Ideally, the rod will fall straight down vertically and bounce right back up to where it came from. Non-ideally, the leading mass will hot some small angle relative to the vertical which makes the angle ##\theta## as defined here close to ##\frac{\pi}{2}.##
pepos04 said:
Is it correct that before the collision the linear momentums of both have no horizontal components and that the momentums are equal to mu?
If the system is released from rest, yes. Gravity acts vertically. Neither mass has a horizontal component before the collision because (a) there is no horizontal external force acting on either mass and (b) since the masses are equal, the external torque of gravity does not cause a rotation about the center of mass that would provide a horizontal component to the velocities of the individual masses when the masses are unequal.
pepos04 said:
Is the change in linear momentum along y? Why? Why is the linear momentum conserved along x?
The only external force other than gravity that can act on this system is the frictionless horizontal ground. "Frictionless" means that it can only exert a force perpendicular to its surface. "Horizontal" means that the perpendicular to the surface is along the vertical. Thus, both external forces acting on the system are vertical. There is no horizontal external force acting on the system at any time to change its momentum in the horizontal direction. This means that the linear momentum along x is conserved. The change in linear momentum is along y only because, as I just explained, (a) there are two external forces, gravity and contact force, along y to change it and (b) there is no horizontal external force.
 
  • #42
pepos04 said:
Why does the form of ##v## not hold ##u##? What happens in the case ##\theta = \pi/2##?
I assume those two questions are connected, but I am not sure what the first one means.
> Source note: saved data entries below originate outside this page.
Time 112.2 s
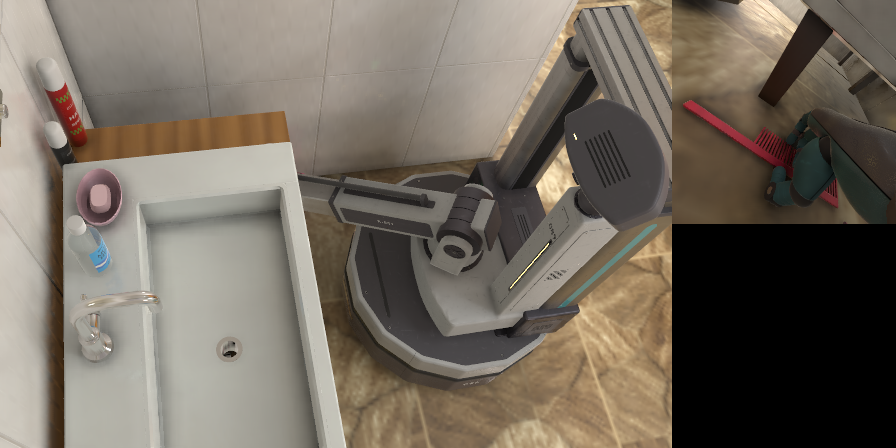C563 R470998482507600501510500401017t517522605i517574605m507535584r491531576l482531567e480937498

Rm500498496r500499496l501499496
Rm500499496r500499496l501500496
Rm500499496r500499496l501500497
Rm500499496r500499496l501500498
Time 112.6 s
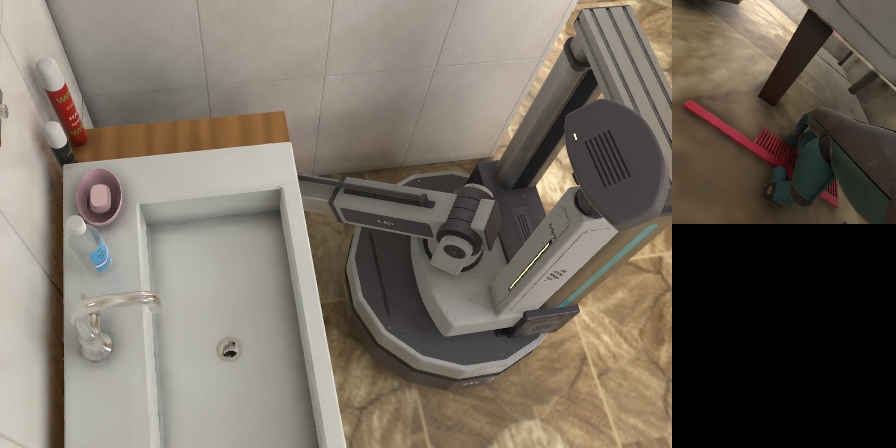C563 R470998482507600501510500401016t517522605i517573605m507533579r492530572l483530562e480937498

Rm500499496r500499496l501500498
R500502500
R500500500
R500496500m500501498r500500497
If we plug ##\theta=\pi/2## into ##v =- u \frac{\sin^2 \theta}{(1+ \cos^2 \theta)}## we get ##v=-u## as expected.
pepos04 said:
Can it be said that with respect to the point-mass on the ground before the impact there is only the momentum of the right point-mass that is worth ##mL u \cos \theta##, and the momentum of the left one would be zero?
Be careful with the terminology. What you are describing now is angular momentum. If you just write "momentum" then linear momentum is implied.
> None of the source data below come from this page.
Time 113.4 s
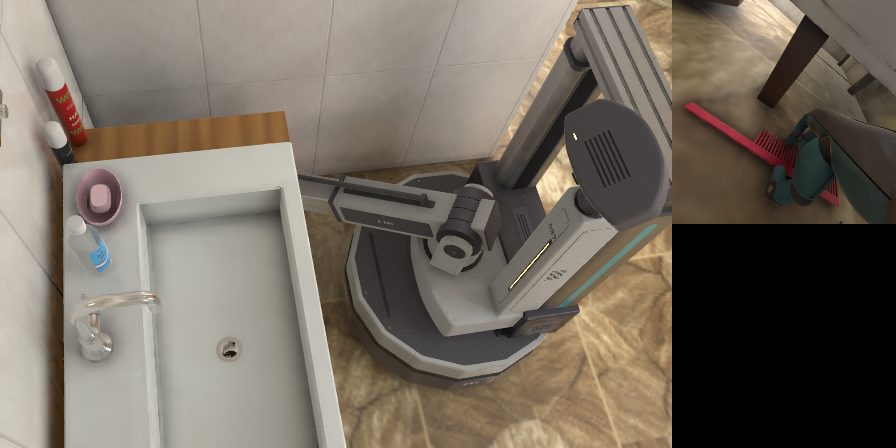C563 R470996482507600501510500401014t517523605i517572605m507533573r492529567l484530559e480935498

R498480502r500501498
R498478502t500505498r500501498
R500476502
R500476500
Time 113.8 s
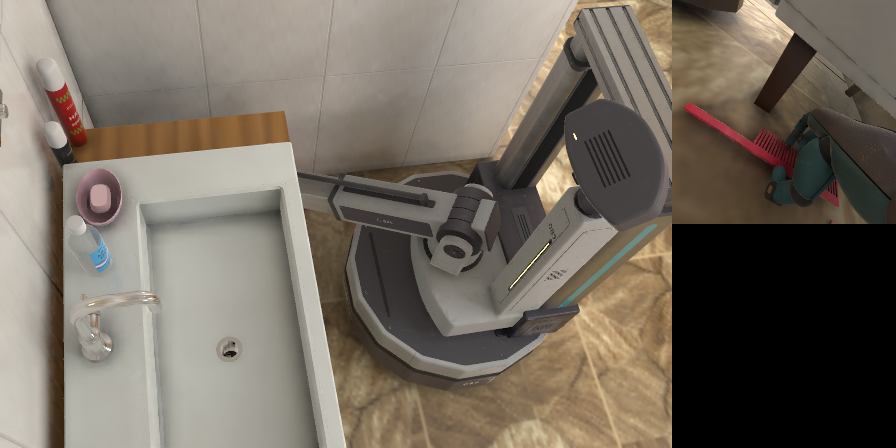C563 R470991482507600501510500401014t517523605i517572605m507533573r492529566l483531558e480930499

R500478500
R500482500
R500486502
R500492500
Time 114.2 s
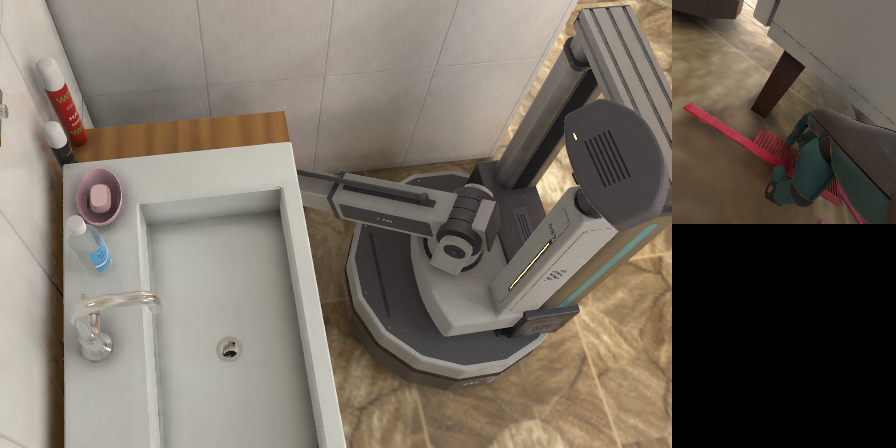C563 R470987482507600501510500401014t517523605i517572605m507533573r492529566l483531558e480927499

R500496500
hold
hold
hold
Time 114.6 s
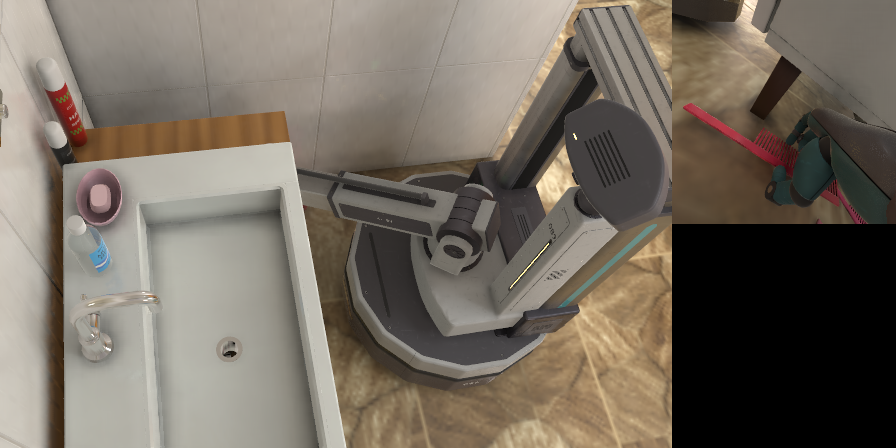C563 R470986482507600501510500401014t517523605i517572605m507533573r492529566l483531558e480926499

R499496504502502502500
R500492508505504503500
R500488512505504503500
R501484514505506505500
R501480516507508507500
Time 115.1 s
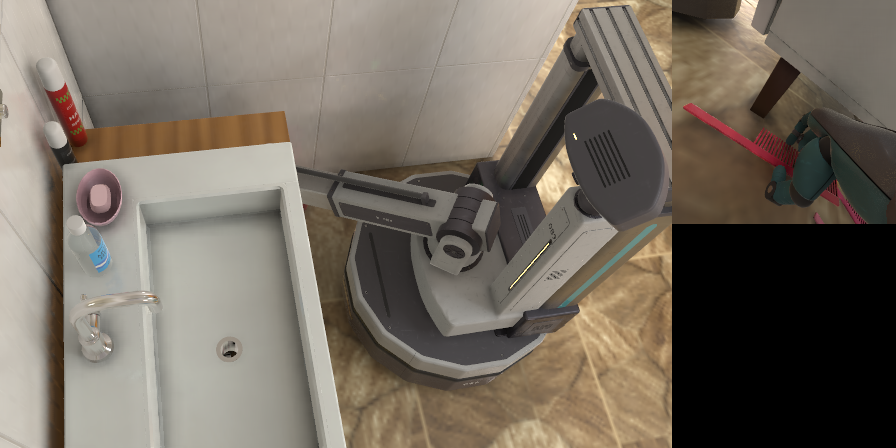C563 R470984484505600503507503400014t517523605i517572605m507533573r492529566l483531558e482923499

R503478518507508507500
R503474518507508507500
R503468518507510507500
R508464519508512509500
If a mass m has velocity v and, at its closest, will be distance r from point P then its angular momentum about P is mvr. (The sign depends on your sign convention.)
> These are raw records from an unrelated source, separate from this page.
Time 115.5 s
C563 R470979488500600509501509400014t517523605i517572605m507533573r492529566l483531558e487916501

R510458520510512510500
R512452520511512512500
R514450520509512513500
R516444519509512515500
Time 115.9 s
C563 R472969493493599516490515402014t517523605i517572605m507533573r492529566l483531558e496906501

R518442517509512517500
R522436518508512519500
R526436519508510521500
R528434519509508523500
As a general principle, it is a good idea to choose P as a fixed point. Complications can arise otherwise when discuss torques and angular accelerations.

So with respect to the point on the ground where the first mass will land, the first mass has no angular momentum because r=0. The angular momentum of the other mass is ##muL\cos(\theta)##.
Alternatively we can treat the rod and two masses as a single rigid body, so it has mass 2m and ##r=L/2\cos(\theta)##, again giving ##muL\cos(\theta)##.
pepos04 said:
If the angular momentum with respect to the ground mass point before the impact is equal to ##mL u \cos\theta##, after the impact it should be ##M=\vec L \times m\vec v##.
Here you seem to be defining ##\vec v## as the velocity of the second mass just after impact. Are you confusing that with v, which I defined as the (vertical) velocity of the mass centre just after impact?
To clarify, I'll use subscripts c for mass centre and 2 for the second mass. The mass centre has velocity ##\vec v_c## and the second mass has velocity ##\vec v_2=\vec v_c+\vec L\times\vec\omega/2##. (I may have the sign wrong.)
The vertical component of that is ##v-L\cos(\theta)\omega/2## and the horizontal component is ##L\sin(\theta)\omega/2##.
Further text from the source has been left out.